What do runners themselves think makes a race great or terrible?

Transparenz: Redaktionell erstellt und geprüft.
Veröffentlicht am

Based on runners' own reflections on Strava, the study uncovers how weather, trails, social dynamics and pressure to perform work together to influence how people feel during and after their runs. Study: Running with Feeling: A Qualitative Content Analysis of Runner Mood in Metro Vancouver. Photo credit: Sergey Mironov/Shutterstock.com A novel study from Vancouver, Canada examines...

What do runners themselves think makes a race great or terrible?

Based on runners' own reflections on Strava, the study uncovers how weather, trails, social dynamics and pressure to perform work together to influence how people feel during and after their runs.

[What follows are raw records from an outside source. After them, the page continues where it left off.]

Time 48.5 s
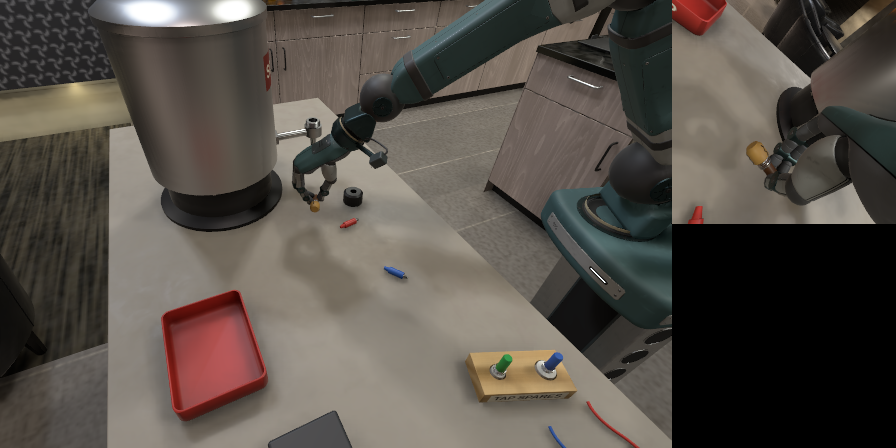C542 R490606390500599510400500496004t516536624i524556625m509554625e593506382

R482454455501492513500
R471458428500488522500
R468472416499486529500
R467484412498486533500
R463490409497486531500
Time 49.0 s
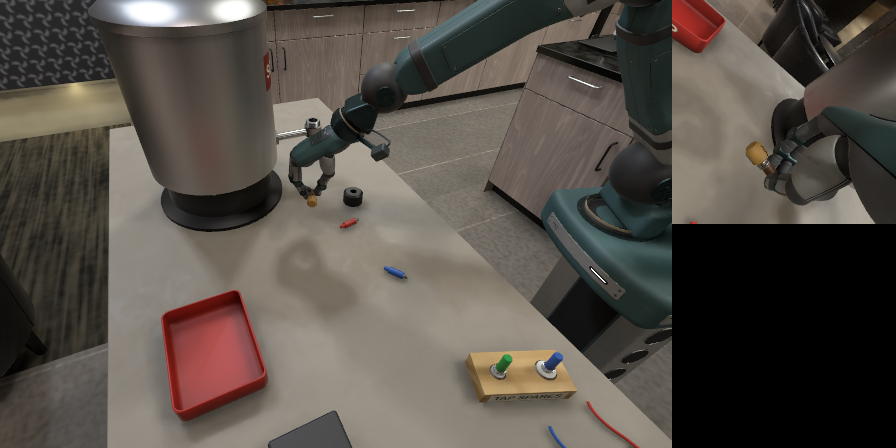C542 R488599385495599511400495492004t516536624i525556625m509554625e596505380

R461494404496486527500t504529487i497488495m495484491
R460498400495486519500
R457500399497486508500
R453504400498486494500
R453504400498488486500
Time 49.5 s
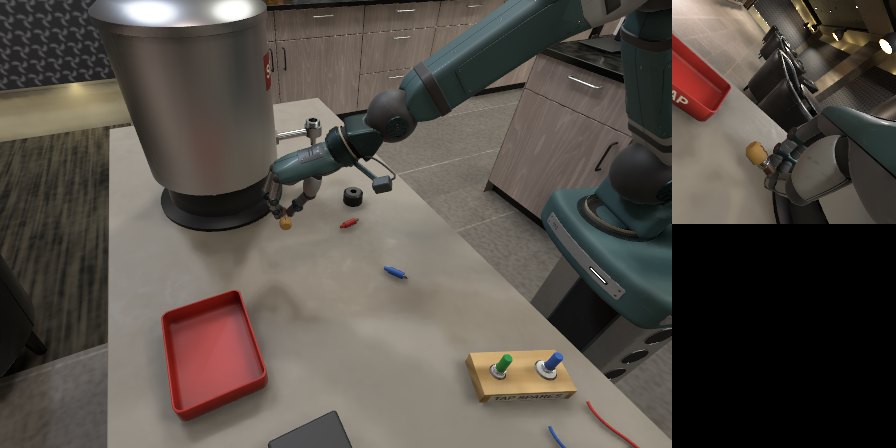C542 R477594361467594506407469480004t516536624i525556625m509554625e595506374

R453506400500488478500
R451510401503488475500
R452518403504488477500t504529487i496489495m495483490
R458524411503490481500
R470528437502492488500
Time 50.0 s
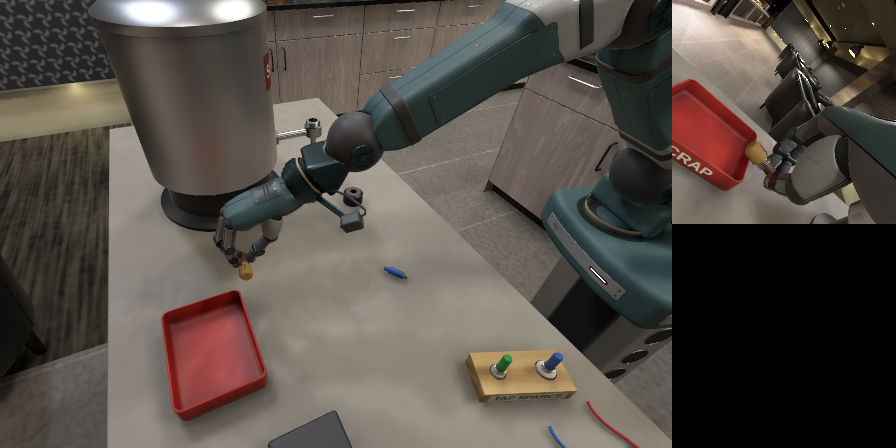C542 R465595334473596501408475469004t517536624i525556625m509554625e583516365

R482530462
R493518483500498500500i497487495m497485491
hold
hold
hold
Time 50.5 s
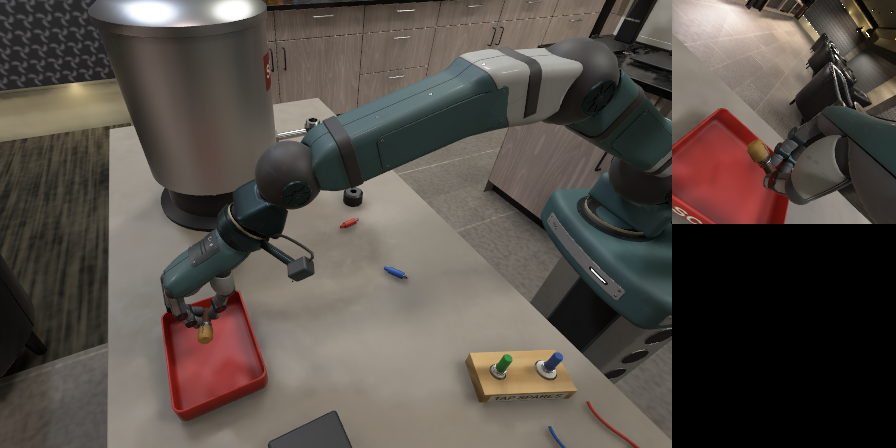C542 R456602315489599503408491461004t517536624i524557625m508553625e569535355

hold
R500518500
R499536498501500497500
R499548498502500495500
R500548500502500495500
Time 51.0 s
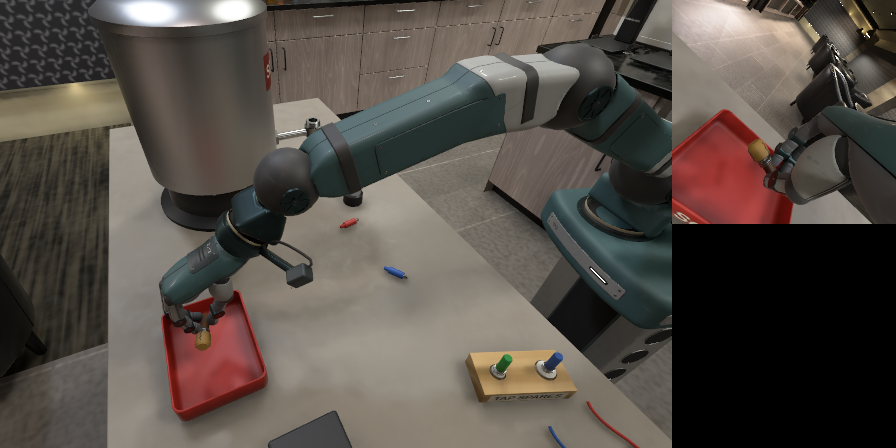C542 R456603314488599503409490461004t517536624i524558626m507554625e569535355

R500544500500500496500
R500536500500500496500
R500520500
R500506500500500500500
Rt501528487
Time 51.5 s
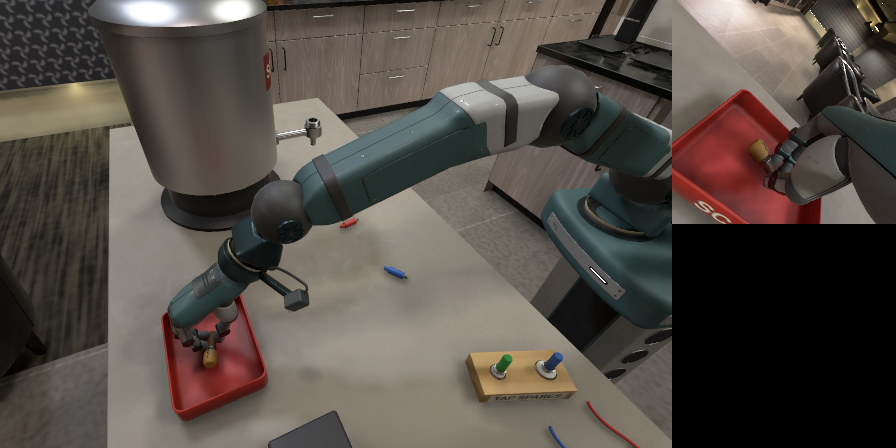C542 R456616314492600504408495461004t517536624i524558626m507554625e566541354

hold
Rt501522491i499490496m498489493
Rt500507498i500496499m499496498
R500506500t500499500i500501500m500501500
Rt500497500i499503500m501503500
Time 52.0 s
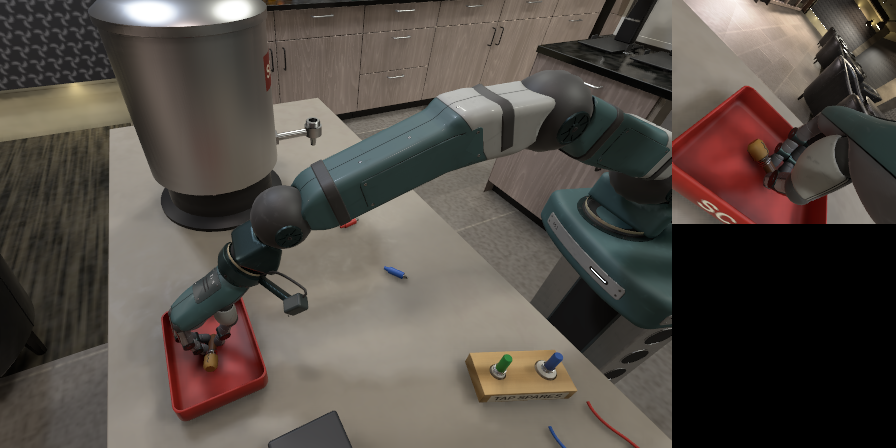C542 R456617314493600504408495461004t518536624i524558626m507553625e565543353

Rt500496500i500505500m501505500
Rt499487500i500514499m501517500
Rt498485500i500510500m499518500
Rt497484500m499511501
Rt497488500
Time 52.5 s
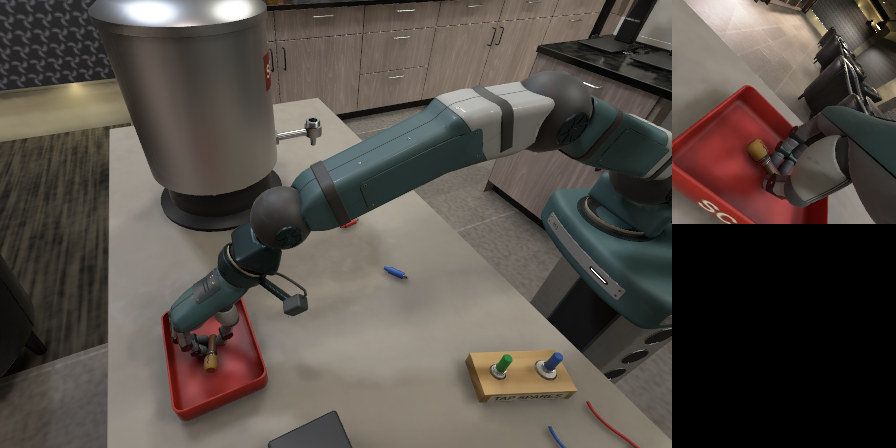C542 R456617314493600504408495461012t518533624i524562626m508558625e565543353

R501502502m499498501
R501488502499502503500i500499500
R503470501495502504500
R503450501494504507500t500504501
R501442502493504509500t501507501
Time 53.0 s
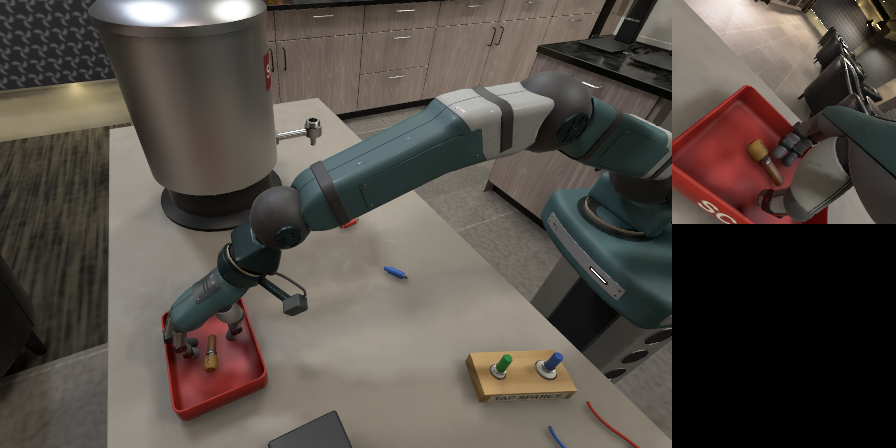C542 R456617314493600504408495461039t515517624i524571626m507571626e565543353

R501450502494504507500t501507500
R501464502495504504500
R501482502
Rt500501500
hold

Study: Running with Feeling: A Qualitative Content Analysis of Runner Mood in Metro Vancouver. Photo credit: Sergey Mironov/Shutterstock.com

A novel study from Vancouver, Canada examines runners' preferences and challenges as expressed in their own narratives, shedding light on how people emotionally experience everyday runs. The study appeared in the journalWell-being, space and society.

According to the authors, this is one of the first studies to apply qualitative mixed-methods analysis at scale to thousands of narrative posts created directly by runners themselves using social media data.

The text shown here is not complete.